Wildlife

Directed by first-time filmmaker Paul Dano who is best known as a critically acclaimed actor in such films as 2006’s Little Miss Sunshine and 2007’s There Will Be Blood, Wildlife is a slow burn emotionally subdued independent drama revolving around a dysfunctional marriage and is marked by terrific acting performances from the leads. Beautifully set in the 1960s in the small town of Great Falls, Montana, the film follows a young married couple Jeannette, played by the Oscar-nominated British actress Carey Mulligan, and Jerry Brinson, played by the Oscar-nominated American actor Jake Gyllenhaal, who are undergoing extreme marital difficulties after Jerry gets fired from his job as a golf pro. Much of the film is from the eyes of their fourteen-year-old son Joe, played by newcomer Ed Oxenbould, who is witnessing the disintegration of his parents’ marriage as he is coming of age himself in a new community trying to make his own friends. Metaphorically representing the slowly faltering marriage, a large looming wildfire is encroaching on the town, which forces Jerry to haphazardly decide to become a firefighter fighting the large fire in the open wilderness of Montana. As he is away from the family during an extended time, the increasingly restless Jeannette rebelliously decides to have her own life even at the peril of neglecting her son.

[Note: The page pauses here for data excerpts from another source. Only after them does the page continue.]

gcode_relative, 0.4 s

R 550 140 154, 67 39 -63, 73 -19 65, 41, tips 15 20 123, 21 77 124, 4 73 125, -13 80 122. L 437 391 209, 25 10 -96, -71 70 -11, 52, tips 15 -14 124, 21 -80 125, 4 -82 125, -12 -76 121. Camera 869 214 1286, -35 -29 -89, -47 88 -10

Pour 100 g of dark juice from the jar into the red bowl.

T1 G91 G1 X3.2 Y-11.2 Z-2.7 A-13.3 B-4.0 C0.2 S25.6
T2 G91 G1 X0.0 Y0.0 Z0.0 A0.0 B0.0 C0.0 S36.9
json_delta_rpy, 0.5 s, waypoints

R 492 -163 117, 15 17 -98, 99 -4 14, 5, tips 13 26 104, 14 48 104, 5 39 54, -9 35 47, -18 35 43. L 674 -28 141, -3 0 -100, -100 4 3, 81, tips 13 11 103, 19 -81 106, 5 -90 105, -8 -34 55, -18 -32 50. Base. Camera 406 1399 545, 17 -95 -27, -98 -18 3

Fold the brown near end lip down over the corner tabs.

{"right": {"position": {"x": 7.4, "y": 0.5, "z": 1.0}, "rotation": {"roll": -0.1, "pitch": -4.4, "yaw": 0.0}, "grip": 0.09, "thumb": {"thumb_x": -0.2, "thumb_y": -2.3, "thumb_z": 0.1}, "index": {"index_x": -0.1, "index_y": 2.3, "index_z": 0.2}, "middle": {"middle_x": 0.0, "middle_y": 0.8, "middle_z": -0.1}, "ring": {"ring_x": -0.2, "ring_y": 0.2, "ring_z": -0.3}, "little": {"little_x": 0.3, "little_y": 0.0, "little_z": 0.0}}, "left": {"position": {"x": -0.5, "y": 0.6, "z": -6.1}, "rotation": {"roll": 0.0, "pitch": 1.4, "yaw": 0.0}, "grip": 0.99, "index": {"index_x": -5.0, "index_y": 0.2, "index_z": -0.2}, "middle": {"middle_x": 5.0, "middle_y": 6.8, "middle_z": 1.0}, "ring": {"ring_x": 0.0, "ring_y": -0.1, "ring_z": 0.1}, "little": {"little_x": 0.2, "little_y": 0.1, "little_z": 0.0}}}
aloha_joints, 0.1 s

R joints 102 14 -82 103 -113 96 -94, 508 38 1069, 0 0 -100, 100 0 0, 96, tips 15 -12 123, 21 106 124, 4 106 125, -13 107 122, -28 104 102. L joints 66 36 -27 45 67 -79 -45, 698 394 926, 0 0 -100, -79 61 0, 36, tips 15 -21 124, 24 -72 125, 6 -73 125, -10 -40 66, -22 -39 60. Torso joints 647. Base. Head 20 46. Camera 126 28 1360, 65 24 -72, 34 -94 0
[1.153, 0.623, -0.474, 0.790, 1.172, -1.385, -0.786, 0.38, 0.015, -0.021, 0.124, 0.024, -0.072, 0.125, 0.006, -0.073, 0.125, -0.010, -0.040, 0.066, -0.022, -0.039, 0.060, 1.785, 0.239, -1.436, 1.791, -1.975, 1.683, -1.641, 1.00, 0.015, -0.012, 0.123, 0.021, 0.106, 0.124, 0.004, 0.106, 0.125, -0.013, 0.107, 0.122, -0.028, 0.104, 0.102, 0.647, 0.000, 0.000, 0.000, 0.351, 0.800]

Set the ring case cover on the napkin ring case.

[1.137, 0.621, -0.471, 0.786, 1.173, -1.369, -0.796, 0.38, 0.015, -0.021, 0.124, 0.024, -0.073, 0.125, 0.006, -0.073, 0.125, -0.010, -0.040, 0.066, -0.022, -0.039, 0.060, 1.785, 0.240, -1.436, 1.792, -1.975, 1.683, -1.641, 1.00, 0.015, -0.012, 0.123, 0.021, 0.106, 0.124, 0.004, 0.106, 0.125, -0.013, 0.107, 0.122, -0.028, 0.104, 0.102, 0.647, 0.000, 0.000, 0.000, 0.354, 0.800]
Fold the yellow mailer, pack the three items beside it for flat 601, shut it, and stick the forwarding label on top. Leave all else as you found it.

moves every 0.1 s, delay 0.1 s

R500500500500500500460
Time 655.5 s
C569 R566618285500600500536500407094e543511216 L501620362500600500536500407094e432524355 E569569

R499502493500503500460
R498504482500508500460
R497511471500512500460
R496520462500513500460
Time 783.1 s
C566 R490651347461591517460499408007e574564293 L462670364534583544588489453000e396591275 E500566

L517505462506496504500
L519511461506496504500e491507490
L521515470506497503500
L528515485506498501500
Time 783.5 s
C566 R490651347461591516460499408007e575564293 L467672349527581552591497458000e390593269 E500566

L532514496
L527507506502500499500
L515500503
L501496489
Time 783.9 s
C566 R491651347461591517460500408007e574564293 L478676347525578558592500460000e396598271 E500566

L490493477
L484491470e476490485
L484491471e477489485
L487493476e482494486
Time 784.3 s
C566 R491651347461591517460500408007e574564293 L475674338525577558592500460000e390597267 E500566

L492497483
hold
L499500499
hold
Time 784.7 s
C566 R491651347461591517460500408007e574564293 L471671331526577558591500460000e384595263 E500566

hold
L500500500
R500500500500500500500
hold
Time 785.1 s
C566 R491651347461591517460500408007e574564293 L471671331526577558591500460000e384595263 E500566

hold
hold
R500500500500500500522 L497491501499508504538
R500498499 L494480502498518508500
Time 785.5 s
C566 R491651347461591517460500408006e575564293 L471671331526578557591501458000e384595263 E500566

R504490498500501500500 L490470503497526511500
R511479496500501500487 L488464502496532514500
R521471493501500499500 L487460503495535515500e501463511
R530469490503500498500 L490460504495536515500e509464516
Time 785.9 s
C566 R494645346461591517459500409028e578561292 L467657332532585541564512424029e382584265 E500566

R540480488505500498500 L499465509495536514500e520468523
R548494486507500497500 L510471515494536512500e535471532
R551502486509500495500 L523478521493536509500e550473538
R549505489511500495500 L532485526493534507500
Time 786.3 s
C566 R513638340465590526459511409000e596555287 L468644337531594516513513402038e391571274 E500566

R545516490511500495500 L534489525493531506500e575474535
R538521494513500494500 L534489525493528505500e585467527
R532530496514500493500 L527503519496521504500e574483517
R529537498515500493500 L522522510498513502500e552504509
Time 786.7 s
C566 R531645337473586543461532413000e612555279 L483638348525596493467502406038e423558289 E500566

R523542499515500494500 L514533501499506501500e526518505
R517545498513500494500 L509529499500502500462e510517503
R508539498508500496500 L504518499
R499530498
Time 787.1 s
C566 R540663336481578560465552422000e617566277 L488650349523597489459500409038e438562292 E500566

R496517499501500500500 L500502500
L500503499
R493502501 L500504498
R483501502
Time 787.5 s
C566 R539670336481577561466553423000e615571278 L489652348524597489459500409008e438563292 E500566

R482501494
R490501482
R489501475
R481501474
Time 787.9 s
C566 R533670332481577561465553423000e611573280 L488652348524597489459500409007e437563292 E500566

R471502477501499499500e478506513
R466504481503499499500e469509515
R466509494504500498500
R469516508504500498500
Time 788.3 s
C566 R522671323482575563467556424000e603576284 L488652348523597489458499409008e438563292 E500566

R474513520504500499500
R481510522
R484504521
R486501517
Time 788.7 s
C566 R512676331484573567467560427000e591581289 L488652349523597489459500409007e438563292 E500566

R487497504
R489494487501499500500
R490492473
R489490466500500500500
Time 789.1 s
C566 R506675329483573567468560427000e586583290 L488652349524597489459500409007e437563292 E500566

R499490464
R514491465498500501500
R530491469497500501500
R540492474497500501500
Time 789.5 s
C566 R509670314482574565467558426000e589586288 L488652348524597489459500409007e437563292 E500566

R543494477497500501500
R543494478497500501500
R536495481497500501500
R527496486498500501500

Consequently, she begins a romantic relationship with a wealthy and much older car dealer named Warren Miller, played by Emmy Award-nominated actor Bill Camp, and rather brazenly reveals her extramarital affair to the confused Joe. To a rather remarkable degree, the first-time director deftly crafts an intimate glimpse into a disintegrating marriage that has profound effects on the child, all set against the backdrop of the open spaces of Montana in which wildlife and wildfires are as destructive as the flawed relationships depicted in the film. The movie takes a careful route that details what it must feel like to be in a slowly dying marriage in which the separation evolves over time and does not occur in drastic fashion, similar to what it must be like be in real life. Overall, I found it to be the ultimate actors’ film that allows the extremely talented actors to shine in a well-crafted drama that is neither over-the-top or sensational; the top-notch performances allow the filmmaker to portray the tragic and unavoidable consequences of being in a hopelessly irreparable romantic relationship.